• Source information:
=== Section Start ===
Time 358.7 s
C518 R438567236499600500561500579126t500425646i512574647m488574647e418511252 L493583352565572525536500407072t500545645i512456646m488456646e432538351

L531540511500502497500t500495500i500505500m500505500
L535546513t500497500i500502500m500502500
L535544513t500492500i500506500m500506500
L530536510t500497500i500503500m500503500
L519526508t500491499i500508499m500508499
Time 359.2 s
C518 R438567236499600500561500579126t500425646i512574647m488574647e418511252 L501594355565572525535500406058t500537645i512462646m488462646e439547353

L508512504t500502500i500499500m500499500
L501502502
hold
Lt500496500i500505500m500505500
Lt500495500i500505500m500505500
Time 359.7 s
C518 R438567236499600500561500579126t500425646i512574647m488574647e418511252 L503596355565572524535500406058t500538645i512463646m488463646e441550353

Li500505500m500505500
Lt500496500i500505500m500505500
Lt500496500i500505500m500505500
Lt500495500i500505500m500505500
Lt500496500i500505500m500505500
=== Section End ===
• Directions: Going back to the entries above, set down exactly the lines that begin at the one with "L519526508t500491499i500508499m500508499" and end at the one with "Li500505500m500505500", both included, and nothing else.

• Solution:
L519526508t500491499i500508499m500508499
Time 359.2 s
C518 R438567236499600500561500579126t500425646i512574647m488574647e418511252 L501594355565572525535500406058t500537645i512462646m488462646e439547353

L508512504t500502500i500499500m500499500
L501502502
hold
Lt500496500i500505500m500505500
Lt500495500i500505500m500505500
Time 359.7 s
C518 R438567236499600500561500579126t500425646i512574647m488574647e418511252 L503596355565572524535500406058t500538645i512463646m488463646e441550353

Li500505500m500505500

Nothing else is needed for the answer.